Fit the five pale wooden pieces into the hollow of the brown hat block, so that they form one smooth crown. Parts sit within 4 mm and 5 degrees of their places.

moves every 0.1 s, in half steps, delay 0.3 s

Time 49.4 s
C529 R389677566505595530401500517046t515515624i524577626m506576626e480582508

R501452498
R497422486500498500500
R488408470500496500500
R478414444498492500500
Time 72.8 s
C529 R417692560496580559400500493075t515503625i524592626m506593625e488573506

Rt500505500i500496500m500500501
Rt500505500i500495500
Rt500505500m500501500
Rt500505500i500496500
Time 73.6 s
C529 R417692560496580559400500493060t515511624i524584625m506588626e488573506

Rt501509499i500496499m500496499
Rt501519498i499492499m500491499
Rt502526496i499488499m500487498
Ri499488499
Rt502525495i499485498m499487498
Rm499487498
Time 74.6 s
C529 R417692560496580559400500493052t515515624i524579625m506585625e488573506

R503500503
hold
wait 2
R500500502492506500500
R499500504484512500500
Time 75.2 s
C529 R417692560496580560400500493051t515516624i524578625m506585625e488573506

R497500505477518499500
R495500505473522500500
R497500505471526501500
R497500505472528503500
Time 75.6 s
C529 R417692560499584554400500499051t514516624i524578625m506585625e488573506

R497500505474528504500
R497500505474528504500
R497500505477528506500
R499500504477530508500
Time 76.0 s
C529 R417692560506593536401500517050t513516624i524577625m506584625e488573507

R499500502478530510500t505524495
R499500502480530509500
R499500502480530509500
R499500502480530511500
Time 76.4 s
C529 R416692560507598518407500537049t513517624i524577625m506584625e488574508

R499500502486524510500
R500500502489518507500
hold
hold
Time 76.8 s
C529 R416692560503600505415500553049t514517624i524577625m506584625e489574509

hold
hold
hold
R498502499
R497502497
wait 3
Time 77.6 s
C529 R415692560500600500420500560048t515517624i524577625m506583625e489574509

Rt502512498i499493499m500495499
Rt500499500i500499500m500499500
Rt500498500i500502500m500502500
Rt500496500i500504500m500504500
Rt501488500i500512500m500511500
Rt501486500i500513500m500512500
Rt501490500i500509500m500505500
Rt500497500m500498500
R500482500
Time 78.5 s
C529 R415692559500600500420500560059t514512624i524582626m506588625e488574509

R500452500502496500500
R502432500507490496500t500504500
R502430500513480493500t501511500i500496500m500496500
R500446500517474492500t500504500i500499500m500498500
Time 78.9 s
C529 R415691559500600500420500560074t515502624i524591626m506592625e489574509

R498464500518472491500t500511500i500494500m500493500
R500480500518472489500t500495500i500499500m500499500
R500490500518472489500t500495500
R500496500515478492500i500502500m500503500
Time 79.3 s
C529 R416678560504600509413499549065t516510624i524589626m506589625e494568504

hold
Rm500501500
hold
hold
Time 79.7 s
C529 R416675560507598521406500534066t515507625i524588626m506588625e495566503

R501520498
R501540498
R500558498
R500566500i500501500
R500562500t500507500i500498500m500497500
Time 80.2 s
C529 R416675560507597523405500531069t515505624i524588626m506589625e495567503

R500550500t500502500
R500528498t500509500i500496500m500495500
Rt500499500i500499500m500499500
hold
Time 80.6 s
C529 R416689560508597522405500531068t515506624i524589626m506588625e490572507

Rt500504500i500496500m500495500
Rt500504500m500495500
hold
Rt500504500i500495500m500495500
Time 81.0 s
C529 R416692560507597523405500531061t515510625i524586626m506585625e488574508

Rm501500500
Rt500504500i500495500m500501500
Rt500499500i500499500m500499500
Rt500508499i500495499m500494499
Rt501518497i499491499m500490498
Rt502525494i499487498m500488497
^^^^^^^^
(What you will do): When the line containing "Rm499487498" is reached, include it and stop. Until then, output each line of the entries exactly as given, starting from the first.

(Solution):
Fit the five pale wooden pieces into the hollow of the brown hat block, so that they form one smooth crown. Parts sit within 4 mm and 5 degrees of their places.

moves every 0.1 s, in half steps, delay 0.3 s

Time 49.4 s
C529 R389677566505595530401500517046t515515624i524577626m506576626e480582508

R501452498
R497422486500498500500
R488408470500496500500
R478414444498492500500
Time 72.8 s
C529 R417692560496580559400500493075t515503625i524592626m506593625e488573506

Rt500505500i500496500m500500501
Rt500505500i500495500
Rt500505500m500501500
Rt500505500i500496500
Time 73.6 s
C529 R417692560496580559400500493060t515511624i524584625m506588626e488573506

Rt501509499i500496499m500496499
Rt501519498i499492499m500491499
Rt502526496i499488499m500487498
Ri499488499
Rt502525495i499485498m499487498
Rm499487498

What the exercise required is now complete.